Une large enquête pour laver la «honte nationale»

Même si l’on ignore toujours la teneur du mandat dont héritera la Commission d’enquête sur les femmes autochtones disparues ou assassinées, la ministre de la Justice, Jody Wilson-Raybould, a affirmé vendredi qu’elle espère qu’il sera le plus large possible pour tenir compte de toute l’étendue des « histoires tragiques vécues ici à Montréal comme ailleurs, et qui sont une honte nationale ».
La ministre Wilson-Raybould était de passage à Montréal, avec la ministre des Affaires autochtones, Carolynn Bennett, et la ministre responsable du Patrimoine canadien, Mélanie Joly, dans le cadre des consultations tenues à la grandeur du pays pour déterminer les paramètres de la commission nationale qui doit enquêter sur la mort ou la disparition de 1200 femmes autochtones, annoncée par le gouvernement Trudeau le 8 décembre dernier.
À Montréal, une soixantaine de femmes, de familles et de proches de femmes disparues ou assassinées — dont plusieurs issus des communautés limitrophes de Kahnawake et Kanesatake, mais aussi du Grand Nord, de l’Outaouais, de la Mauricie et de l’Abitibi — sont venus participer à ces audiences qui ont parfois pris l’allure de partages.
Plus de 11 000 avis ont été envoyés au Québec à des citoyens d’origine autochtone pour participer à cette étape jugée cruciale pour recréer un lien de confiance avec les Premières Nations et doter la future commission d’enquête d’un mandat à la hauteur de leurs attentes, a insisté la ministre Wilson-Raybould.
Cette dernière a affirmé avoir entendu de nombreux témoignages « poignants » de la part d’autochtones de plusieurs régions du Québec, notamment de Val-d’Or, une communauté récemment secouée par une série d’agressions sexuelles qui auraient été commises par des policiers à l’encontre de femmes autochtones.
« Nous sommes devant des familles qui souffrent depuis 10, 15, 20 ans, devant des enfants dont les mères sont disparues.
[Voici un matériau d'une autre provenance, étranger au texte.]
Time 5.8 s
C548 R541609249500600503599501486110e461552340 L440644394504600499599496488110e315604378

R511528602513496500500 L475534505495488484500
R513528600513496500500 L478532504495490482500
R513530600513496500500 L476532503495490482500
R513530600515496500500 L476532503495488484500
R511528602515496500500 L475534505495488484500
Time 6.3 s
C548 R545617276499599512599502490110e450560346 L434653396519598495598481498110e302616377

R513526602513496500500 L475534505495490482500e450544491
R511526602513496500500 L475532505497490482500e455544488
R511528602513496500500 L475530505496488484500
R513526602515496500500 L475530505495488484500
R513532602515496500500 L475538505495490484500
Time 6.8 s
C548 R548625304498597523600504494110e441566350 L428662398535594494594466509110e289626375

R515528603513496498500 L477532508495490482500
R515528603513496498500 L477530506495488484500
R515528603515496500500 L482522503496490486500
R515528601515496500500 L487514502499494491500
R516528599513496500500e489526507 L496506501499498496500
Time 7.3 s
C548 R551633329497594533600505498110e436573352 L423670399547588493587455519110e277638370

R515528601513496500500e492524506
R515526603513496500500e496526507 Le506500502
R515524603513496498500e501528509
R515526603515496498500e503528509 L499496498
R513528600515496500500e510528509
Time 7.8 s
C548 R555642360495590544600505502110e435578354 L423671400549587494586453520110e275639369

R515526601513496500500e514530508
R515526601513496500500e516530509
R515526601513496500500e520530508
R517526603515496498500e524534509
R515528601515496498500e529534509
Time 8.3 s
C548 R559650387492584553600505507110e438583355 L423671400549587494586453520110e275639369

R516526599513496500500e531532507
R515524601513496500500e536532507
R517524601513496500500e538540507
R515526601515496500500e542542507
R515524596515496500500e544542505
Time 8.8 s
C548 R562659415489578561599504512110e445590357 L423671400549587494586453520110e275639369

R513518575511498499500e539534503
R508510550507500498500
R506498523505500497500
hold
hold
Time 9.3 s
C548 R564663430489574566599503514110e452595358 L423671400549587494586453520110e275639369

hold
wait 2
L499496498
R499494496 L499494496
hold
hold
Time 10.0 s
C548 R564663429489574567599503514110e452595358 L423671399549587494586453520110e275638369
On veut briser ce cycle », a insisté Mme Joly. Tout comme sa collègue la ministre Bennett, celle-ci estime que les témoignages entendus au Québec sont à l’image de ceux recueillis jusqu’ici dans le reste du Québec. « Il faut reconnaître qu’il y a un problème systémique et on entend cela à la grandeur du pays. Le système actuel ne rend pas justice aux familles autochtones », a insisté la ministre du Patrimoine canadien, qui avait déjà fait ce constat à Québec, jeudi.
« Tous se plaignent d’une différence de traitement dans le système de justice et par d’autres institutions comme la police », a relancé la ministre des Affaires autochtones, d’avis que ce n’était ni pire ni mieux au Québec qu’ailleurs. Au cours de la journée, elle a notamment été mise au fait du cas d’une personne autochtone que le déni de justice a fini par pousser au suicide.
Dénis de justice
Si des cas de crimes particuliers ont été rapportés dans différentes régions — notamment à Vancouver, où les dizaines de meurtres perpétrés par le tueur en série Robert Pickton ou la vingtaine de disparitions de jeunes filles survenues sur « l’autoroute des larmes » au nord de la Colombie-Britannique ont fait grand bruit —, la ministre Bennett affirme qu’à ce 10e jour d’audience, les témoignages d’un bout à l’autre du pays font partout état de « délais indus et d’iniquité des traitements envers les autochtones dans les dossiers d’homicides, de disparitions ou de suicides ». Les ministres n’excluent pas que le mandat des enquêteurs puisse traiter des relations entre les corps policiers et les communautés autochtones, comme le réclament leurs représentants.
Le chef de l’Assemblée des Premières Nations du Québec et du Labrador, Ghislain Picard, espère que la Commission nationale d’enquête mènera un exercice contraignant, qui permettra d’appeler à témoigner certains officiers de police, notamment de la Sûreté du Québec. « Nous avons déjà demandé d’instituer une commission d’enquête sur les relations entre la SQ et les communautés », rappelle-t-il.
Il se dit par ailleurs heureux que la parole soit donnée aux familles. « C’est un processus inclusif qui motive la confiance. Plus de 1200 femmes disparues, ça justifie le mandat le plus large possible. On est tous anxieux de voir comment ira ce processus. »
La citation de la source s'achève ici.